Но мне совсем не хотелось умирать. В голову не приходило умереть вместо мамы (сумела ли бы я пожертвовать собой ради ее спасения?) или от горя. Напротив, я жаждала жизни. Мне хотелось жить и быть достойной мамы, и я решила заняться самообразованием. Когда разбирали мамины книги, мне попались учебники латыни и древнегреческого языка, и я решила выучить греческий язык, но в течение следующих месяцев печально удивила себя тем, что не смогла заставить себя одолеть даже алфавит.


У меня вдруг появилось желание ходить в школу, потому что мне стал нравиться мальчик на класс старше меня. Никто не должен был знать, что я влюбилась в мальчика и кто он. Он был смуглый, черноволосый, черноглазый и подвижный, но не все в нем мне нравилось: у него было несвойственное юности отсутствие гибкости в движениях и он носил штаны-гольф. Я не делала никаких попыток познакомиться с ним, и если бы пришлось с ним говорить, наверно, испытала бы убийственное смущение. Хотелось ли мне, чтобы он обратил на меня внимание? Пожалуй, мне больше хотелось, чтобы другие восхищались мной, а он бы видел их восхищение.
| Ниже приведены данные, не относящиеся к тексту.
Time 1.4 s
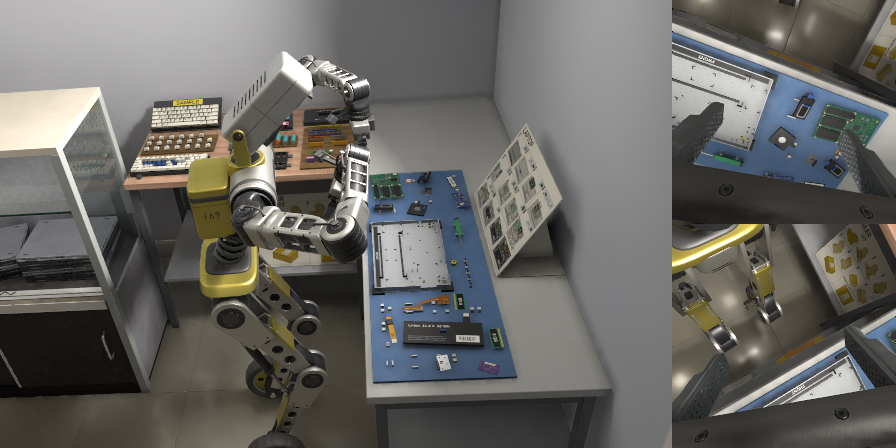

Я была сирота, и, наверно, те, кто был подобрее, жалели меня в моем сиротстве. Со времени последней болезни мамы все, что происходило во мне, имело фоном страдание. Но я не чувствовала себя сиротой, которую нужно жалеть, потому что я и тогда уже не считала смерть избавлением и жалела и всегда буду жалеть того, кто умер, а не тех, кто остался жить, и себя в их числе.

Часть третья После мамы

Коровы, кравы и тельцы

По веточкам порхают.

Монахи, мнихи и мнецы

За ними поспевают.

Монастырская поэзия (из маминых присловий)

То, чего я боялась, возможно, больше всего на свете, как будто приблизилось: мне, сироте, грозил детский дом. Но эта угроза не была серьезной: взрослые хлопотали о том, чтобы я осталась здесь, в нашем доме, и это устроилось. Бабушка, умирая, смотрела на дядю Ма, а не на маму. Мама, умирая, поручила меня Марии Федоровне, а не дяде Ма. Но дядя Ма (он стал моим официальным опекуном) не пожалел сил и времени на хлопоты (была и помощь с маминой работы) и сделал для меня все возможное.

Я осталась в маминой комнате («столовой»). Меня не выселили в какую-нибудь маленькую комнату, потому что выхлопотали до совершеннолетия (то есть до 18 лет) персональную пенсию за мать, 150 рублей.